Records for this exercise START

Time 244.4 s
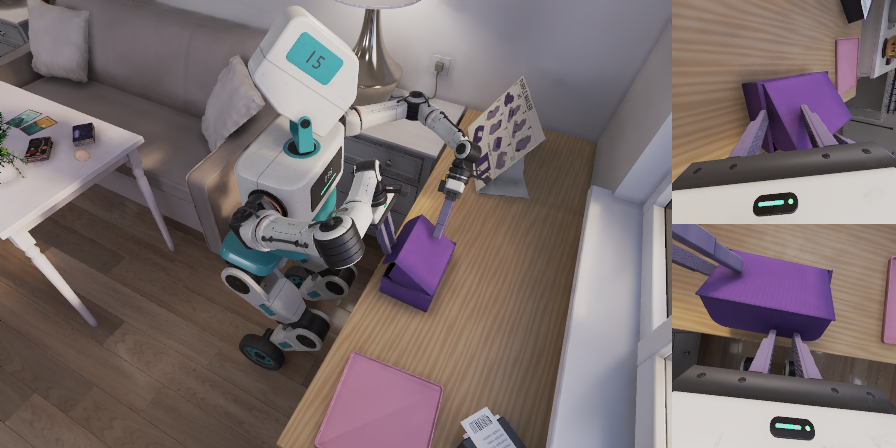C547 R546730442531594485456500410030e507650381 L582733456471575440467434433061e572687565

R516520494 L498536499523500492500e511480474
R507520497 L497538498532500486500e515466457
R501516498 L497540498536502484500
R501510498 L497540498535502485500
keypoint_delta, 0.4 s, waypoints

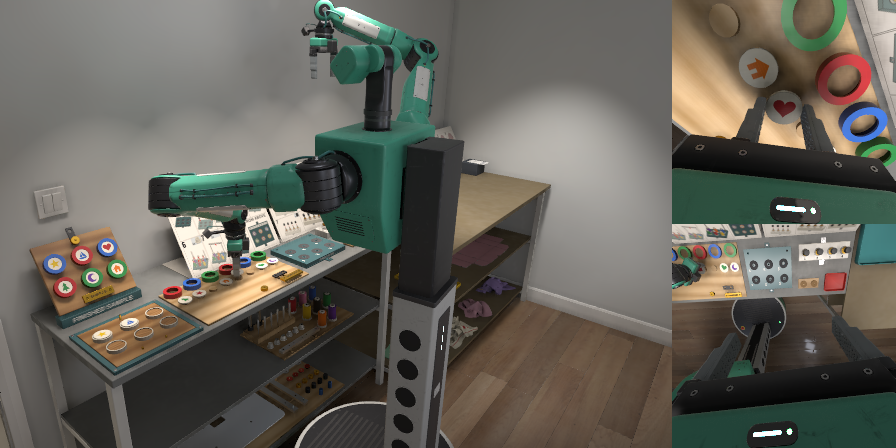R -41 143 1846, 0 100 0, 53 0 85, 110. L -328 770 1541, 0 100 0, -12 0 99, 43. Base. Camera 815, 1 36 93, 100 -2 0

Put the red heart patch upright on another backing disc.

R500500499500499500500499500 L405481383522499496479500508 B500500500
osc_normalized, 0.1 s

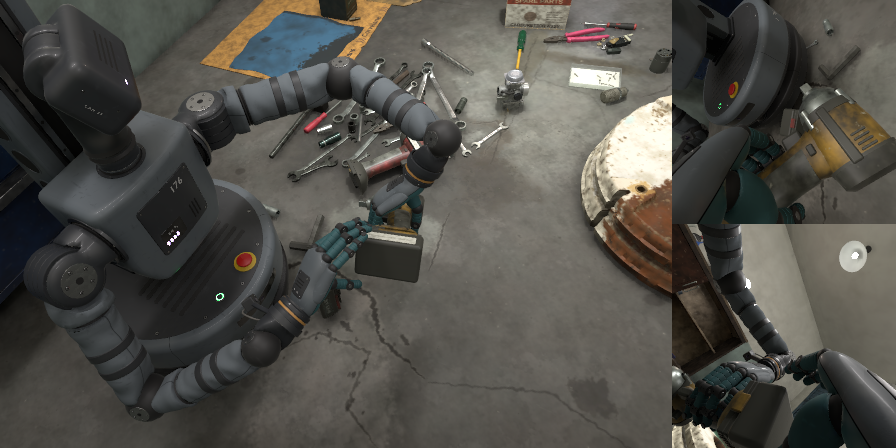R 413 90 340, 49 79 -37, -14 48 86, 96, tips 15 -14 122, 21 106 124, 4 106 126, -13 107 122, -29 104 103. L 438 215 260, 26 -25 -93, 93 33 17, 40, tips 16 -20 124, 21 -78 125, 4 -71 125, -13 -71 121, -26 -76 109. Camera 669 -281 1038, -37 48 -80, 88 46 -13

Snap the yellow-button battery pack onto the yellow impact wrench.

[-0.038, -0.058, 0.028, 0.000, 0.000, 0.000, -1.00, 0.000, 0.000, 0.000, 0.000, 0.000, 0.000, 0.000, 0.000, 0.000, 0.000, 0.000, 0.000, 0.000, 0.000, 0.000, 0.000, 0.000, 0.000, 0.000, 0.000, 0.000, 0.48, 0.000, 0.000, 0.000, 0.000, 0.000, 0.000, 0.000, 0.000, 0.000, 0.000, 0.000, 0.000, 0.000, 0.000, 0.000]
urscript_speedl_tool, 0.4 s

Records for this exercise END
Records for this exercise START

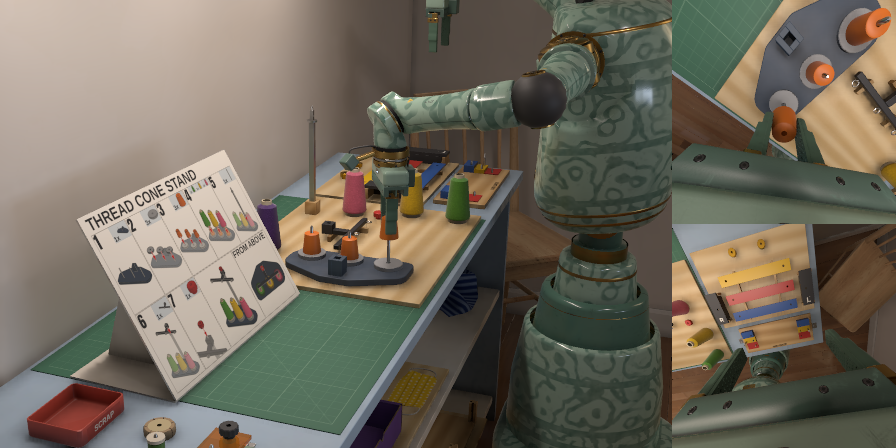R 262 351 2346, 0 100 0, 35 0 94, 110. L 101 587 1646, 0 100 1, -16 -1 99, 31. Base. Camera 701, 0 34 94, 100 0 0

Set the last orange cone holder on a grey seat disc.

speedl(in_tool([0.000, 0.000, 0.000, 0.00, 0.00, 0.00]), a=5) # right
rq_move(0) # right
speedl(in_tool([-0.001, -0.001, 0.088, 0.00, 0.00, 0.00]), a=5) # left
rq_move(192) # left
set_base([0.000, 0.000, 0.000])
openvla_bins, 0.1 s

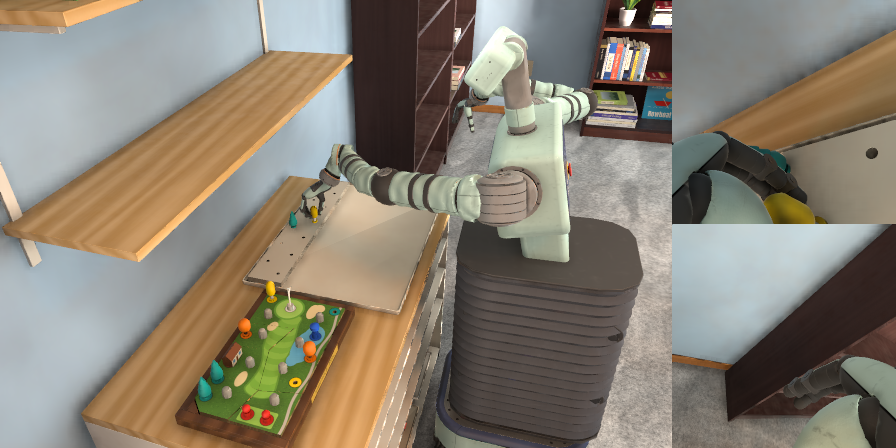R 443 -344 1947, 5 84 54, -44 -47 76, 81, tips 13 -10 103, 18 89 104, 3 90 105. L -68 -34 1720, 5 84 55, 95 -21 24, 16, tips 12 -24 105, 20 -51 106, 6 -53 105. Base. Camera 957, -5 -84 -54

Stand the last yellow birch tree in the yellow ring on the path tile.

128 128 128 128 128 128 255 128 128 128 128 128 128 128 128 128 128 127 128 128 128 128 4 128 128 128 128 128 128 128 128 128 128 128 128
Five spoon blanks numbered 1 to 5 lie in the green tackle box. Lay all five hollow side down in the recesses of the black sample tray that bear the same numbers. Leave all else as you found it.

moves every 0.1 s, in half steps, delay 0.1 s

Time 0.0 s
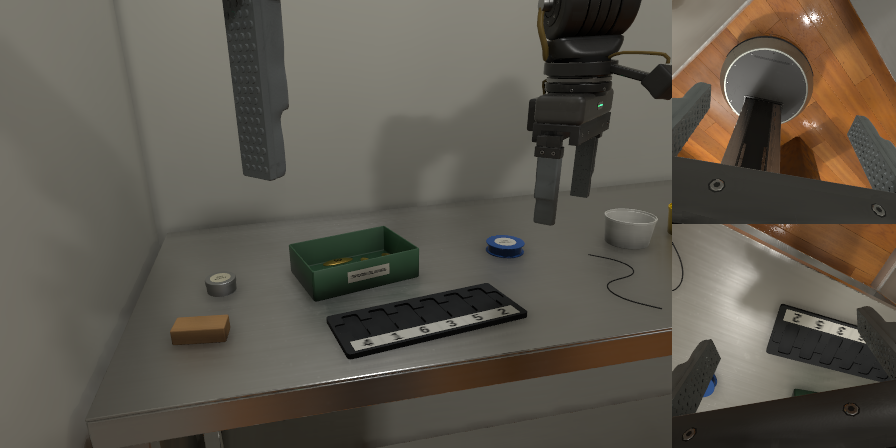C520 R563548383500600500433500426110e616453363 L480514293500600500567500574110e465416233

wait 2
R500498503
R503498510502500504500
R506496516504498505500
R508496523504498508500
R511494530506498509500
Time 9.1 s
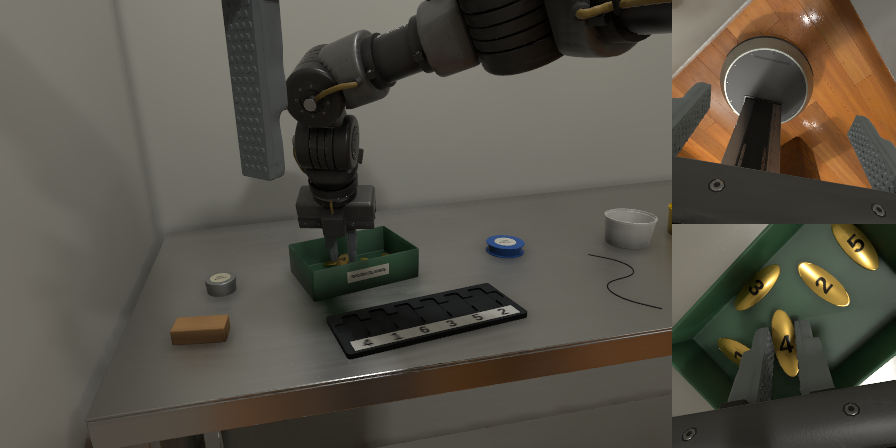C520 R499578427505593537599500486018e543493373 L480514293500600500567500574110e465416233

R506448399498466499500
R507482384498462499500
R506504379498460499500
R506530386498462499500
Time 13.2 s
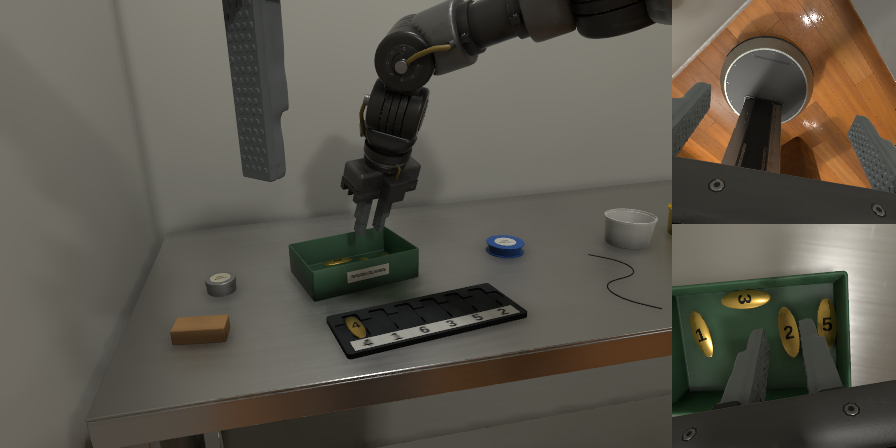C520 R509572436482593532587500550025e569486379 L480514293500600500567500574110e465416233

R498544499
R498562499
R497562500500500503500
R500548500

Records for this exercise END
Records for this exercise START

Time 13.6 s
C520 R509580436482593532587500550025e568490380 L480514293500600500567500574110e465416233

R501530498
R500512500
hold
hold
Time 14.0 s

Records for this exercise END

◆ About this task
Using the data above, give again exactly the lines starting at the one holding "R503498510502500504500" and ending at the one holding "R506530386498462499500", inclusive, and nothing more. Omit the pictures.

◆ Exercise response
R503498510502500504500
R506496516504498505500
R508496523504498508500
R511494530506498509500
Time 9.1 s
C520 R499578427505593537599500486018e543493373 L480514293500600500567500574110e465416233

R506448399498466499500
R507482384498462499500
R506504379498460499500
R506530386498462499500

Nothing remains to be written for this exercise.